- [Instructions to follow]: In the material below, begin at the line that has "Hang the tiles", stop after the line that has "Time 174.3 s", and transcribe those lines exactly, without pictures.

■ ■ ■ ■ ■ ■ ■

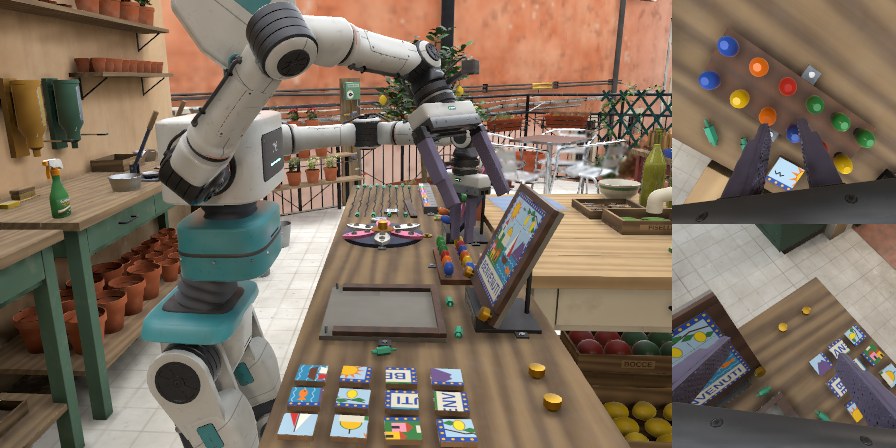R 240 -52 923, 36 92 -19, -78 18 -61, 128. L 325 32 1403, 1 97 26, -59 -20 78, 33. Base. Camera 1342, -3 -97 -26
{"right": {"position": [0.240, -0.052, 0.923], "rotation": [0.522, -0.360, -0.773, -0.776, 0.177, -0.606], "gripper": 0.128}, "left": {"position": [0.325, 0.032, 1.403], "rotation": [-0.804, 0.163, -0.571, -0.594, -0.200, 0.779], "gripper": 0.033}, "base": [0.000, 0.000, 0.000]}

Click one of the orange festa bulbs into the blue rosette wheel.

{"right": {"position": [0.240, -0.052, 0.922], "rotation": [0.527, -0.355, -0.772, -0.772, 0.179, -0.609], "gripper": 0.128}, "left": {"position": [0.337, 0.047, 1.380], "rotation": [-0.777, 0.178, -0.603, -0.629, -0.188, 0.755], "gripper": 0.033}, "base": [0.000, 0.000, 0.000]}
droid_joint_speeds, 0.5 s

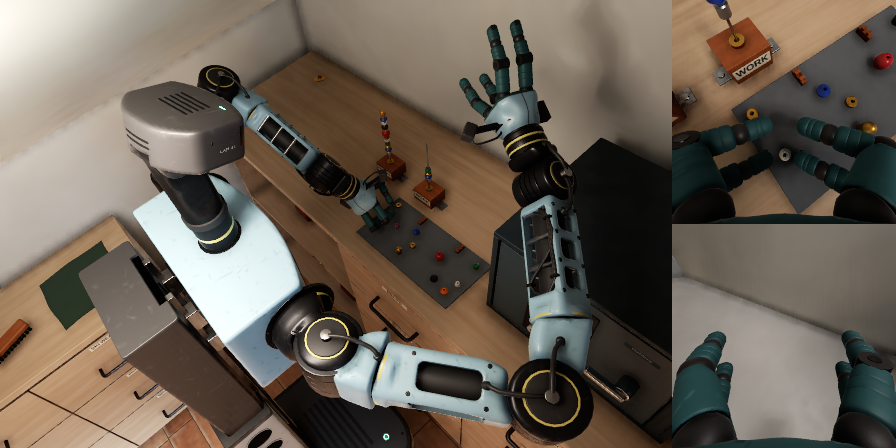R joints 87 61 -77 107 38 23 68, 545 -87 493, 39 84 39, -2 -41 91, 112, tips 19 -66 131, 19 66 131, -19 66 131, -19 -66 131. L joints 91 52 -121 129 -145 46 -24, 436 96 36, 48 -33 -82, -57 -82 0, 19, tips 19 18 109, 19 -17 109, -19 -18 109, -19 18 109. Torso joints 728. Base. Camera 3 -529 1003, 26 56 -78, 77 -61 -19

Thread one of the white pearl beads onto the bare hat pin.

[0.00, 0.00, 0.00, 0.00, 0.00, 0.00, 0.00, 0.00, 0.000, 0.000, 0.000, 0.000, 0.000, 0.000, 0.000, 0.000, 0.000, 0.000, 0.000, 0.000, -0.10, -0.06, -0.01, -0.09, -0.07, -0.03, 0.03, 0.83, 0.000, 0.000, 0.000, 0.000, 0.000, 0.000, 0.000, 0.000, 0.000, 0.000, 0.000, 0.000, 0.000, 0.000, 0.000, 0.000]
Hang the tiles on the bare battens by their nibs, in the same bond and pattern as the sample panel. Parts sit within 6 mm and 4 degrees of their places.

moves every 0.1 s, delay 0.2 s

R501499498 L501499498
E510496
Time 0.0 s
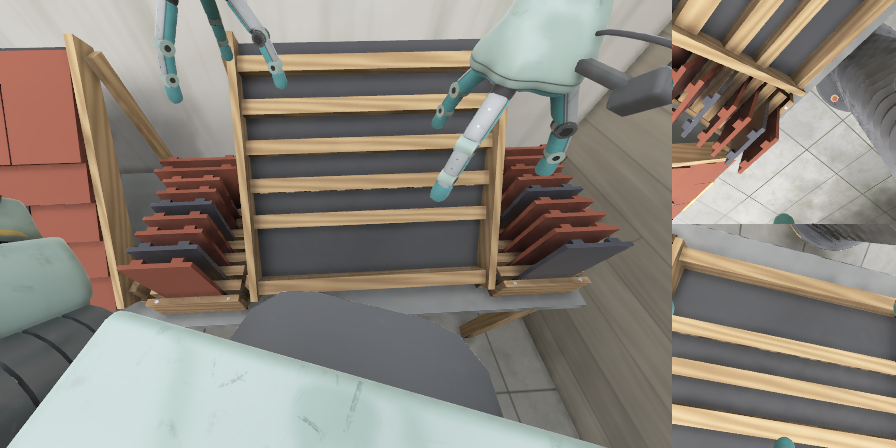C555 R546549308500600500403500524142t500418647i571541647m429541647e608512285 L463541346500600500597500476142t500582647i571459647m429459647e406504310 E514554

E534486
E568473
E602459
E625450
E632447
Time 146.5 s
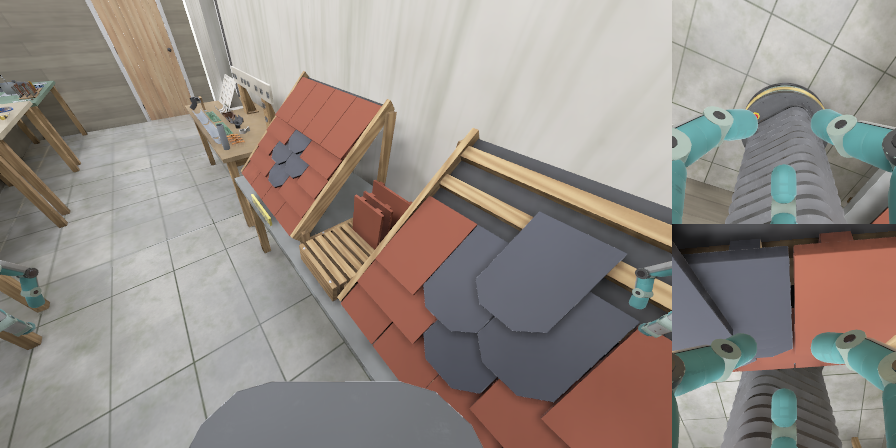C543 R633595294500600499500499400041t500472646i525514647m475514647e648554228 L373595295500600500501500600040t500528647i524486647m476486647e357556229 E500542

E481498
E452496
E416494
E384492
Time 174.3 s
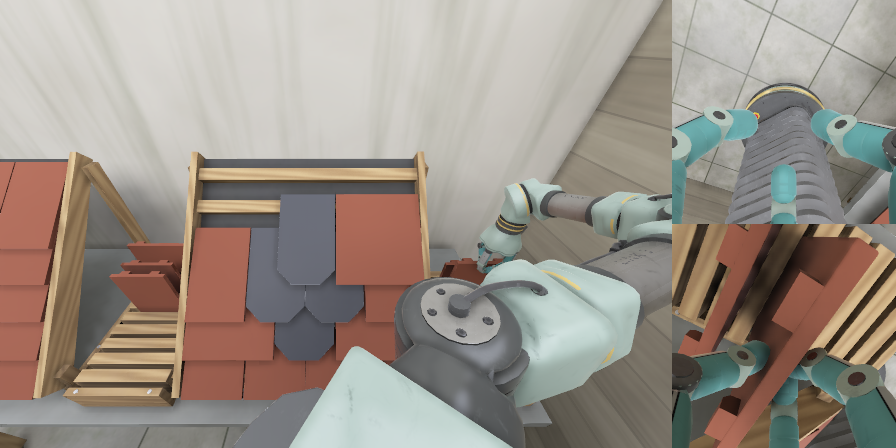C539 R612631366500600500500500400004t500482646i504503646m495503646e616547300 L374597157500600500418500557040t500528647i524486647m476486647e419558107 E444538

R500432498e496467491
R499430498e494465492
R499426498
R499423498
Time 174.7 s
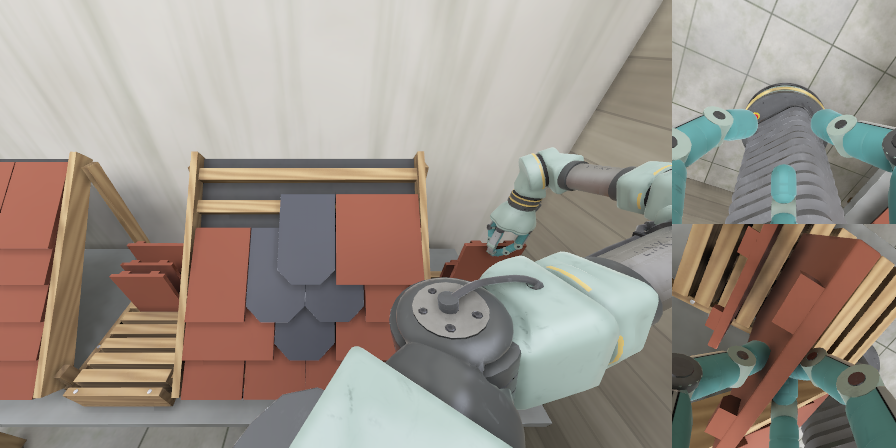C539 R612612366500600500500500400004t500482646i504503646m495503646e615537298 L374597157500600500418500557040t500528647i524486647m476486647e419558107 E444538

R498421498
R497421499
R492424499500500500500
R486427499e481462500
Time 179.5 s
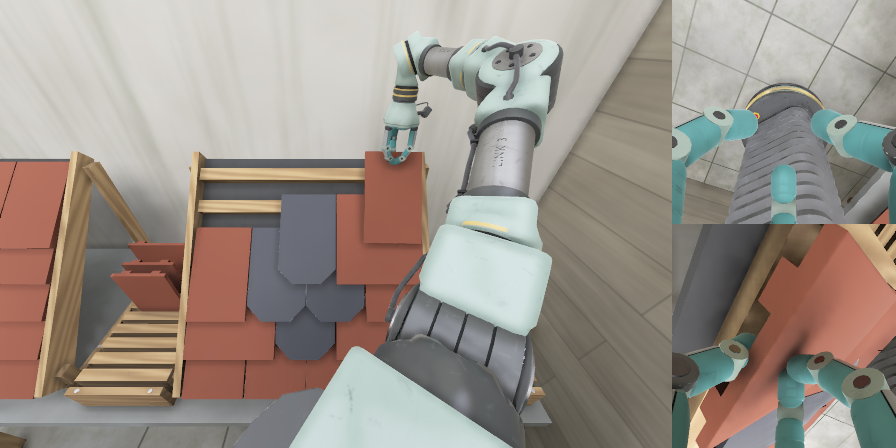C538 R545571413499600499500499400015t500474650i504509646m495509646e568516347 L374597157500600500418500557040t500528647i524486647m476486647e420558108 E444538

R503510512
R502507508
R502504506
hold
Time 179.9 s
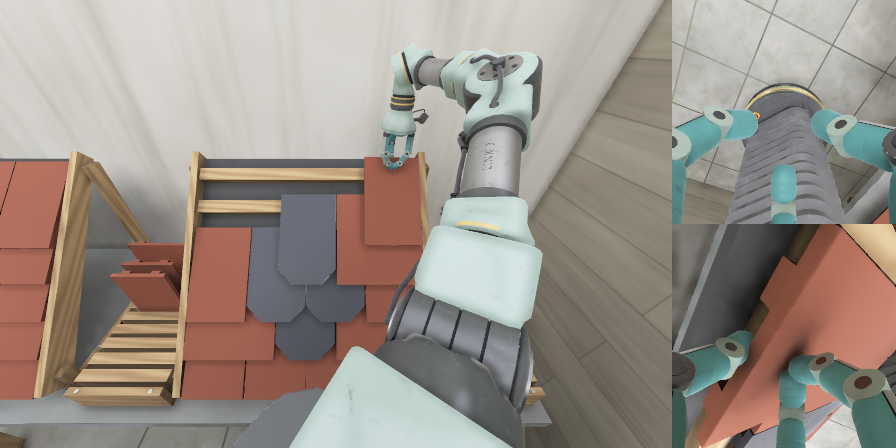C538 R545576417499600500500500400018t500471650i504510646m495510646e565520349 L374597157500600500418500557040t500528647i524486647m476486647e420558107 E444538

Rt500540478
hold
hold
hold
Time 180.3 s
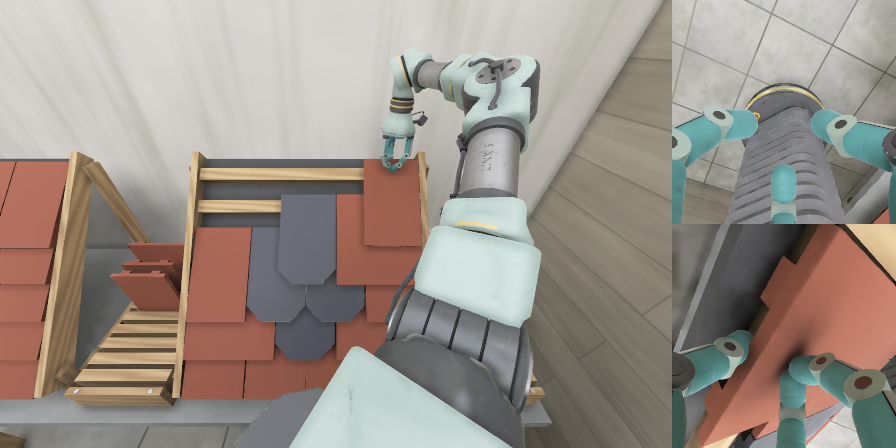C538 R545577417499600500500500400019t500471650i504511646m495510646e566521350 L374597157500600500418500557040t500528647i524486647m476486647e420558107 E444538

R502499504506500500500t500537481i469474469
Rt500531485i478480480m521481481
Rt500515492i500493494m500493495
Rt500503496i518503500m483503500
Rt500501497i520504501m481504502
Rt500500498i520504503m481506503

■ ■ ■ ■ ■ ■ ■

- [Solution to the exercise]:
Hang the tiles on the bare battens by their nibs, in the same bond and pattern as the sample panel. Parts sit within 6 mm and 4 degrees of their places.

moves every 0.1 s, delay 0.2 s

R501499498 L501499498
E510496
Time 0.0 s
C555 R546549308500600500403500524142t500418647i571541647m429541647e608512285 L463541346500600500597500476142t500582647i571459647m429459647e406504310 E514554

E534486
E568473
E602459
E625450
E632447
Time 146.5 s
C543 R633595294500600499500499400041t500472646i525514647m475514647e648554228 L373595295500600500501500600040t500528647i524486647m476486647e357556229 E500542

E481498
E452496
E416494
E384492
Time 174.3 s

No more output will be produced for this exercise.